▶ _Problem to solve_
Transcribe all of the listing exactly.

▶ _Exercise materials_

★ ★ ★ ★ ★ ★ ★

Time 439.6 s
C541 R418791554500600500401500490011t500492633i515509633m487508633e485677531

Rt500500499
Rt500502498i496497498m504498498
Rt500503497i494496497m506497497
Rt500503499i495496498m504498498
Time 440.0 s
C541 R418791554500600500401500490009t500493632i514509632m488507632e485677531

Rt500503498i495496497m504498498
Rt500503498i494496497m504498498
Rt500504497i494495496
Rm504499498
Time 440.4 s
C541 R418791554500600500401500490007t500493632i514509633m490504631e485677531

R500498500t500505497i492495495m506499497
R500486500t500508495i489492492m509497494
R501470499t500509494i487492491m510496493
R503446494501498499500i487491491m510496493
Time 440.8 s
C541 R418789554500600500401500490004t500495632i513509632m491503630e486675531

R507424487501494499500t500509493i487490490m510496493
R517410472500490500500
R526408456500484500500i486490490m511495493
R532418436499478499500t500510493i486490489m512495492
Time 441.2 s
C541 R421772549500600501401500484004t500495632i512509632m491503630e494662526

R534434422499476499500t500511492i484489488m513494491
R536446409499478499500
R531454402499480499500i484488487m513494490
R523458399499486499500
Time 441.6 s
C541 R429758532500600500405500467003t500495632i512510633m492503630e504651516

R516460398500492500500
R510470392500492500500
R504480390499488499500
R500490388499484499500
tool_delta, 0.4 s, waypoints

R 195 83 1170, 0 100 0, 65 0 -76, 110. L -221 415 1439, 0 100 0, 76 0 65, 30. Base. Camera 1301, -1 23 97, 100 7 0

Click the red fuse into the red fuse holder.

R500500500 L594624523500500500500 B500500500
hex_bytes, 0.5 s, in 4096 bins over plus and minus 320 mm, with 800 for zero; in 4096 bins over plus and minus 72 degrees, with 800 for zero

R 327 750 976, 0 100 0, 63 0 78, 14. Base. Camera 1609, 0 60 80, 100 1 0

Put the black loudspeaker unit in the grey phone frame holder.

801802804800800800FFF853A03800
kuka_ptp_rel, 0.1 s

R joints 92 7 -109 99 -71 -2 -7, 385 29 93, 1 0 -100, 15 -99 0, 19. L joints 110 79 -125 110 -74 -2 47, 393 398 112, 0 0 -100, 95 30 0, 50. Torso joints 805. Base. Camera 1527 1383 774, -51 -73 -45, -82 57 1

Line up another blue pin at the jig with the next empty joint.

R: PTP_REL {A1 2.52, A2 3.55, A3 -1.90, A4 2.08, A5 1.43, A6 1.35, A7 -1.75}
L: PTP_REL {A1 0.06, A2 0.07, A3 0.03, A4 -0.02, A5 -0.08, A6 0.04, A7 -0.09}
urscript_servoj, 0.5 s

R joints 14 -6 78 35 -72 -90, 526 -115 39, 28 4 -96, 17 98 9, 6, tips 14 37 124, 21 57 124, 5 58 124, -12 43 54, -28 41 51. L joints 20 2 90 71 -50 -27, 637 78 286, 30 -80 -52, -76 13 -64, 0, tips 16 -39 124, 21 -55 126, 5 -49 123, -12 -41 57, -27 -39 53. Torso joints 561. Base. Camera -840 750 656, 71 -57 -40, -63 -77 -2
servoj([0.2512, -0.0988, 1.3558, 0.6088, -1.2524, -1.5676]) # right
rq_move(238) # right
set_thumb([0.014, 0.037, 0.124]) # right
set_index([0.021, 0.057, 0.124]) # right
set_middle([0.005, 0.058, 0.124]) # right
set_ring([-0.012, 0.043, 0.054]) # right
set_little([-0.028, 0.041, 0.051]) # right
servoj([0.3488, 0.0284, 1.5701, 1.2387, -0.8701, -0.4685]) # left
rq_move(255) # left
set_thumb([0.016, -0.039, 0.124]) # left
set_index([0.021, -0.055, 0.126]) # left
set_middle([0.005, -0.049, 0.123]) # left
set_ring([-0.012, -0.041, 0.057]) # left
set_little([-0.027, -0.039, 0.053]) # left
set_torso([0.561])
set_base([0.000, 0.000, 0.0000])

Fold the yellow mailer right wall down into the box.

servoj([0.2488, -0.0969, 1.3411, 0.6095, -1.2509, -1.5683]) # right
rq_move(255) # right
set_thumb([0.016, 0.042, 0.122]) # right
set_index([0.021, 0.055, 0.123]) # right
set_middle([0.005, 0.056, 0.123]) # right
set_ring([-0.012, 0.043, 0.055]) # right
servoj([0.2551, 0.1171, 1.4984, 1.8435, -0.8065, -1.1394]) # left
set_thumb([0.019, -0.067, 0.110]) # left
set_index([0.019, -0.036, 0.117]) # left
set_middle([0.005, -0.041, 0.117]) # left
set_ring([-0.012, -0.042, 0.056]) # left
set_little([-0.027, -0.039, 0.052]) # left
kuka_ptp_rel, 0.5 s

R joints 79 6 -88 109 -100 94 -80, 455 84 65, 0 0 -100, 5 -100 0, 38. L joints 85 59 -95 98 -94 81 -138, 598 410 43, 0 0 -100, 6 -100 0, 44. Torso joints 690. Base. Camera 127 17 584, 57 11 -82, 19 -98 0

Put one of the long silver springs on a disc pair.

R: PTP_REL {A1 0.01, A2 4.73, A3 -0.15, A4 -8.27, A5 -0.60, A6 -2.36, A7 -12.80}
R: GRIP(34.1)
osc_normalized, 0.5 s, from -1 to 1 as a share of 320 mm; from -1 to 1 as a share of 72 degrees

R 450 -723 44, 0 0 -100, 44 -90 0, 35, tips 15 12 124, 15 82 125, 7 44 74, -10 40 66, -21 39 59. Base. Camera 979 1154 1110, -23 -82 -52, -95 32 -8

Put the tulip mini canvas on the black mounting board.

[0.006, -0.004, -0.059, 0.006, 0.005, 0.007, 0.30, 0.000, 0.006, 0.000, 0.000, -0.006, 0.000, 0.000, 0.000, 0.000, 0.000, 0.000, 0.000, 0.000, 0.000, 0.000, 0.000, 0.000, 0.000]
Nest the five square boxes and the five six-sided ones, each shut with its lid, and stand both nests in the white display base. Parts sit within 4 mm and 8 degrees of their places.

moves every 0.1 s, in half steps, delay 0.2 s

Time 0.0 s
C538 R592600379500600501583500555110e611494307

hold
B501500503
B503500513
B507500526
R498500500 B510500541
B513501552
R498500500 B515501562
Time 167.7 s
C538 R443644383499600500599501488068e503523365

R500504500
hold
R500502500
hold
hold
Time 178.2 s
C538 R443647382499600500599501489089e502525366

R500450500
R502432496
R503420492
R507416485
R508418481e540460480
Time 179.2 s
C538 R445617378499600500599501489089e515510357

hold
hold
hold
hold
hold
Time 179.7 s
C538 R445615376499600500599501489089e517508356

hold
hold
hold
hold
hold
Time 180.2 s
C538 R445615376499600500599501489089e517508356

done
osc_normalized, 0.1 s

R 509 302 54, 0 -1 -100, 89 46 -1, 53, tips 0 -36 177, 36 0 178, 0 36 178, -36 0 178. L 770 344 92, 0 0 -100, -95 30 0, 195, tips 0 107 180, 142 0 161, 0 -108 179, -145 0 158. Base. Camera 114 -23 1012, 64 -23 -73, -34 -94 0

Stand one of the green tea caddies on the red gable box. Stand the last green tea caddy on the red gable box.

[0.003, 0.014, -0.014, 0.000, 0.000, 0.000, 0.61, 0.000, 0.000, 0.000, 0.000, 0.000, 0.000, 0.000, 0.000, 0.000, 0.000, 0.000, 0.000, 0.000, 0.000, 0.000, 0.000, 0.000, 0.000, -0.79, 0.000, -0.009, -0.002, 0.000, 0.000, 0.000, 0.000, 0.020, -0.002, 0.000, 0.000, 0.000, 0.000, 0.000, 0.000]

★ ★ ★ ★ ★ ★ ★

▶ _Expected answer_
Time 439.6 s
C541 R418791554500600500401500490011t500492633i515509633m487508633e485677531

Rt500500499
Rt500502498i496497498m504498498
Rt500503497i494496497m506497497
Rt500503499i495496498m504498498
Time 440.0 s
C541 R418791554500600500401500490009t500493632i514509632m488507632e485677531

Rt500503498i495496497m504498498
Rt500503498i494496497m504498498
Rt500504497i494495496
Rm504499498
Time 440.4 s
C541 R418791554500600500401500490007t500493632i514509633m490504631e485677531

R500498500t500505497i492495495m506499497
R500486500t500508495i489492492m509497494
R501470499t500509494i487492491m510496493
R503446494501498499500i487491491m510496493
Time 440.8 s
C541 R418789554500600500401500490004t500495632i513509632m491503630e486675531

R507424487501494499500t500509493i487490490m510496493
R517410472500490500500
R526408456500484500500i486490490m511495493
R532418436499478499500t500510493i486490489m512495492
Time 441.2 s
C541 R421772549500600501401500484004t500495632i512509632m491503630e494662526

R534434422499476499500t500511492i484489488m513494491
R536446409499478499500
R531454402499480499500i484488487m513494490
R523458399499486499500
Time 441.6 s
C541 R429758532500600500405500467003t500495632i512510633m492503630e504651516

R516460398500492500500
R510470392500492500500
R504480390499488499500
R500490388499484499500
tool_delta, 0.4 s, waypoints

R 195 83 1170, 0 100 0, 65 0 -76, 110. L -221 415 1439, 0 100 0, 76 0 65, 30. Base. Camera 1301, -1 23 97, 100 7 0

Click the red fuse into the red fuse holder.

R500500500 L594624523500500500500 B500500500
hex_bytes, 0.5 s, in 4096 bins over plus and minus 320 mm, with 800 for zero; in 4096 bins over plus and minus 72 degrees, with 800 for zero

R 327 750 976, 0 100 0, 63 0 78, 14. Base. Camera 1609, 0 60 80, 100 1 0

Put the black loudspeaker unit in the grey phone frame holder.

801802804800800800FFF853A03800
kuka_ptp_rel, 0.1 s

R joints 92 7 -109 99 -71 -2 -7, 385 29 93, 1 0 -100, 15 -99 0, 19. L joints 110 79 -125 110 -74 -2 47, 393 398 112, 0 0 -100, 95 30 0, 50. Torso joints 805. Base. Camera 1527 1383 774, -51 -73 -45, -82 57 1

Line up another blue pin at the jig with the next empty joint.

R: PTP_REL {A1 2.52, A2 3.55, A3 -1.90, A4 2.08, A5 1.43, A6 1.35, A7 -1.75}
L: PTP_REL {A1 0.06, A2 0.07, A3 0.03, A4 -0.02, A5 -0.08, A6 0.04, A7 -0.09}
urscript_servoj, 0.5 s

R joints 14 -6 78 35 -72 -90, 526 -115 39, 28 4 -96, 17 98 9, 6, tips 14 37 124, 21 57 124, 5 58 124, -12 43 54, -28 41 51. L joints 20 2 90 71 -50 -27, 637 78 286, 30 -80 -52, -76 13 -64, 0, tips 16 -39 124, 21 -55 126, 5 -49 123, -12 -41 57, -27 -39 53. Torso joints 561. Base. Camera -840 750 656, 71 -57 -40, -63 -77 -2
servoj([0.2512, -0.0988, 1.3558, 0.6088, -1.2524, -1.5676]) # right
rq_move(238) # right
set_thumb([0.014, 0.037, 0.124]) # right
set_index([0.021, 0.057, 0.124]) # right
set_middle([0.005, 0.058, 0.124]) # right
set_ring([-0.012, 0.043, 0.054]) # right
set_little([-0.028, 0.041, 0.051]) # right
servoj([0.3488, 0.0284, 1.5701, 1.2387, -0.8701, -0.4685]) # left
rq_move(255) # left
set_thumb([0.016, -0.039, 0.124]) # left
set_index([0.021, -0.055, 0.126]) # left
set_middle([0.005, -0.049, 0.123]) # left
set_ring([-0.012, -0.041, 0.057]) # left
set_little([-0.027, -0.039, 0.053]) # left
set_torso([0.561])
set_base([0.000, 0.000, 0.0000])

Fold the yellow mailer right wall down into the box.

servoj([0.2488, -0.0969, 1.3411, 0.6095, -1.2509, -1.5683]) # right
rq_move(255) # right
set_thumb([0.016, 0.042, 0.122]) # right
set_index([0.021, 0.055, 0.123]) # right
set_middle([0.005, 0.056, 0.123]) # right
set_ring([-0.012, 0.043, 0.055]) # right
servoj([0.2551, 0.1171, 1.4984, 1.8435, -0.8065, -1.1394]) # left
set_thumb([0.019, -0.067, 0.110]) # left
set_index([0.019, -0.036, 0.117]) # left
set_middle([0.005, -0.041, 0.117]) # left
set_ring([-0.012, -0.042, 0.056]) # left
set_little([-0.027, -0.039, 0.052]) # left
kuka_ptp_rel, 0.5 s

R joints 79 6 -88 109 -100 94 -80, 455 84 65, 0 0 -100, 5 -100 0, 38. L joints 85 59 -95 98 -94 81 -138, 598 410 43, 0 0 -100, 6 -100 0, 44. Torso joints 690. Base. Camera 127 17 584, 57 11 -82, 19 -98 0

Put one of the long silver springs on a disc pair.

R: PTP_REL {A1 0.01, A2 4.73, A3 -0.15, A4 -8.27, A5 -0.60, A6 -2.36, A7 -12.80}
R: GRIP(34.1)
osc_normalized, 0.5 s, from -1 to 1 as a share of 320 mm; from -1 to 1 as a share of 72 degrees

R 450 -723 44, 0 0 -100, 44 -90 0, 35, tips 15 12 124, 15 82 125, 7 44 74, -10 40 66, -21 39 59. Base. Camera 979 1154 1110, -23 -82 -52, -95 32 -8

Put the tulip mini canvas on the black mounting board.

[0.006, -0.004, -0.059, 0.006, 0.005, 0.007, 0.30, 0.000, 0.006, 0.000, 0.000, -0.006, 0.000, 0.000, 0.000, 0.000, 0.000, 0.000, 0.000, 0.000, 0.000, 0.000, 0.000, 0.000, 0.000]
Nest the five square boxes and the five six-sided ones, each shut with its lid, and stand both nests in the white display base. Parts sit within 4 mm and 8 degrees of their places.

moves every 0.1 s, in half steps, delay 0.2 s

Time 0.0 s
C538 R592600379500600501583500555110e611494307

hold
B501500503
B503500513
B507500526
R498500500 B510500541
B513501552
R498500500 B515501562
Time 167.7 s
C538 R443644383499600500599501488068e503523365

R500504500
hold
R500502500
hold
hold
Time 178.2 s
C538 R443647382499600500599501489089e502525366

R500450500
R502432496
R503420492
R507416485
R508418481e540460480
Time 179.2 s
C538 R445617378499600500599501489089e515510357

hold
hold
hold
hold
hold
Time 179.7 s
C538 R445615376499600500599501489089e517508356

hold
hold
hold
hold
hold
Time 180.2 s
C538 R445615376499600500599501489089e517508356

done
osc_normalized, 0.1 s

R 509 302 54, 0 -1 -100, 89 46 -1, 53, tips 0 -36 177, 36 0 178, 0 36 178, -36 0 178. L 770 344 92, 0 0 -100, -95 30 0, 195, tips 0 107 180, 142 0 161, 0 -108 179, -145 0 158. Base. Camera 114 -23 1012, 64 -23 -73, -34 -94 0

Stand one of the green tea caddies on the red gable box. Stand the last green tea caddy on the red gable box.

[0.003, 0.014, -0.014, 0.000, 0.000, 0.000, 0.61, 0.000, 0.000, 0.000, 0.000, 0.000, 0.000, 0.000, 0.000, 0.000, 0.000, 0.000, 0.000, 0.000, 0.000, 0.000, 0.000, 0.000, 0.000, -0.79, 0.000, -0.009, -0.002, 0.000, 0.000, 0.000, 0.000, 0.020, -0.002, 0.000, 0.000, 0.000, 0.000, 0.000, 0.000]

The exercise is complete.